I roll my eyes. Asada, not asiado. Dumbass.

He tosses his grey windbreaker over the back of a chair, and it swishes against the yellow vinyl seat cover.

As I watch him pull forks out of a drawer, I blink as if something is lodged in my eye. “Remember this morning, when I didn’t get out of bed ‘til ten because of my stomach hurting?” He was supposed to be here last night, watching movies and drinking with me instead of at the bar with Saruh and Jessie.

“Oh, yeah. Want a Hot Pocket instead?” Without glancing up, he pulls out the chair opposite me and lifts one of the square Styrofoam containers out, opens it and begins assembling his steak fajitas with quick, swooping motions.

I look down into my mug. “Nah. Don’t worry about it.” The white chocolate cream slowly roils in my coffee, the color tan and smoky.

 My mouth has gone dry; my stomach is too tight to handle any caffeine. I hate his dopey fucking face.

Outside on the abrupt little balcony, two city pigeons bring tiny branches, flower stalks and scraps of hay—where do they find these things?—to build the pitiful twig nest I have already ripped down three times this week. Idiot birds.

David is cramming half a fajita into his mouth at once. Red-brown juice drips down his chin and onto his white Oxford shirt.

“Shit,” he mumbles through soggy tortilla and peppers. He swallows hard, his throat flexing wide and then relaxing slim again, and pushes the rest of the fajita into his mouth with one spidery hand. “I’m gonna go change,” he says as he wipes his mouth with a paper napkin – the metal legs of his chair squeal along the linoleum floor away from the table and he walks  down the hallway into the bedroom.

I uncross my legs, turn to the right and stand, then slide the smudged glass door open and step outside. Fucking asshole.
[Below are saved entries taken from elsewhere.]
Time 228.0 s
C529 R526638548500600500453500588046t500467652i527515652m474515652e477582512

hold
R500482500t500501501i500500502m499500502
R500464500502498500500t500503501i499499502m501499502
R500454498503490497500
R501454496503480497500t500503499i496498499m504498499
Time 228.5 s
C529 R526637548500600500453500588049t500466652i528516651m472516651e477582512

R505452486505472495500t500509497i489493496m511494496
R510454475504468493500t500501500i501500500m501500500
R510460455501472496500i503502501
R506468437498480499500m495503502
As one of the dull pigeons takes flight, its fat little body pulling down the glimmer of sun on its salt and pepper wings, I brush the little pile of scrap from the corner of the porch with my foot. All you little bastards, nest somewhere else. This is my balcony.

I turn to the kitchen as David walks back out as he’s tightening a green tie. He lifts his jacket from the back of the chair with a swoosh. A drop of dried grease still clings to his chin.

“Paul, I’m just going to eat this back at the office.” He looks over at me and smiles. I nod as he scoops everything back into the noisy plastic bag, tosses his fork into the sink from across the kitchen and passes the ugly blue couch to the door. One sleeve of his jacket almost gets caught in the wooden frame as the door swings shut.

I turn and lean on the smooth metal railing of our balcony, licking the peeling corners of my chapped lips. I look down the twenty-three stories at the stained, uneven sidewalk to watch the glass door swing open and David stride out. His cell phone is balanced against one shoulder and he’s almost juggling the Mexican food to pull the grey windbreaker on over his white shirt. I look down at the blue veins snaking beneath my white, white skin. I look sick.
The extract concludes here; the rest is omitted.